Le personnel hospitalier dans un couloir d'un établissement de Guadeloupe.

Le personnel hospitalier dans un couloir d'un établissement de Guadeloupe. - CEDRICK-ISHAM CALVADOS / AFP

La direction, qui a reconnu l'existence d'un foyer épidémique, n'a pas précisé la proportion des victimes du Covid-19.

Trente-deux personnes sont décédées entre mars et mi-avril au centre hospitalier de Pont-de-Veyle (Ain), où la direction a admis l'existence, passée inaperçue, d'un "cluster" de malades souffrant du Covid-19.

Ce centre, situé en grande banlieue de Mâcon, comprend des unités de soin et un établissement d'hébergement de personnes âgées dépendantes.

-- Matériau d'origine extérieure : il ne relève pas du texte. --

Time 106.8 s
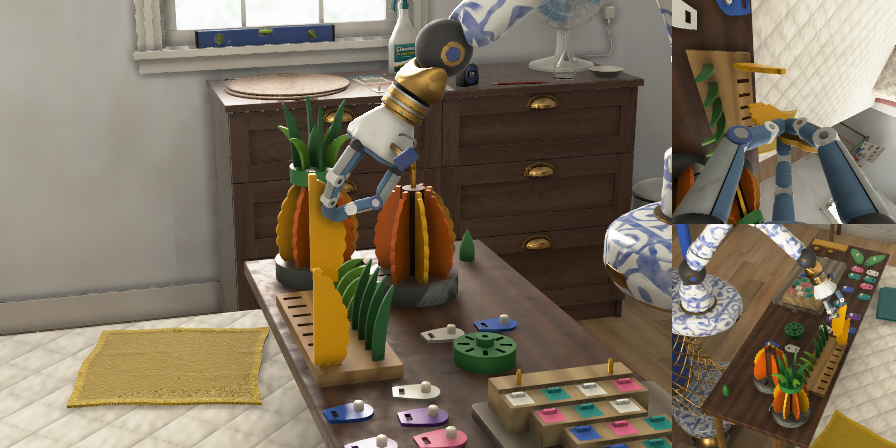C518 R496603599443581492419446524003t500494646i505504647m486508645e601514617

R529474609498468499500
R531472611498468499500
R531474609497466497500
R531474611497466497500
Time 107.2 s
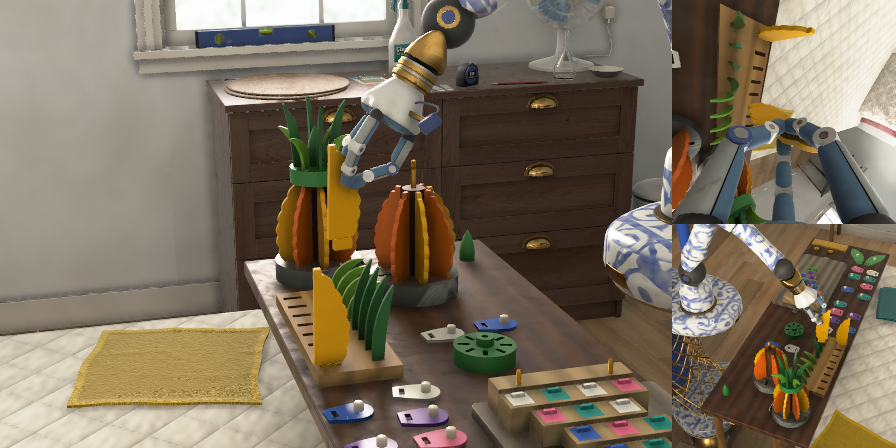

Dix-sept des décès sont survenus dans l'Ehpad du centre et quinze dans ses services hospitaliers, a-t-on indiqué, en confirmant des informations du quotidien régional Le Progrès.

La direction, vivement critiquée par certains membres du personnel, n'a pas précisé la proportion de victimes décédées du nouveau coronavirus.

Mais elle a admis "la présence probable d'un +cluster+ durant la deuxième quinzaine du mois de février, impossible à identifier et d'origine inconnue".

La direction du centre hospitalier mise en cause

Par l'intermédiaire de l'Agence régionale de santé (ARS) d'Auvergne-Rhône-Alpes, un "dépistage massif" sur 300 personnels et 77 résidents des Ehpad dépendant du centre hospitalier a permis de déterminer que 30 personnes avaient été infectées pour les premiers (la plupart asymptomatiques) et 31 chez ceux "en Ehpad et en soins de longue durée".

Mercredi, la gestion de la crise par la direction a été mise en cause par certains soignants, s'exprimant dans une "lettre ouverte" mais non signée. Ils y soulignent la "désorganisation générale" du centre "qui n’a pas su prendre la mesure de l’ampleur de la catastrophe du Covid-19".

Contactée par nos confrères de l'AFP, la direction du centre hospitalier de Pont-de-Veyle n'a pas souhaité s'exprimer.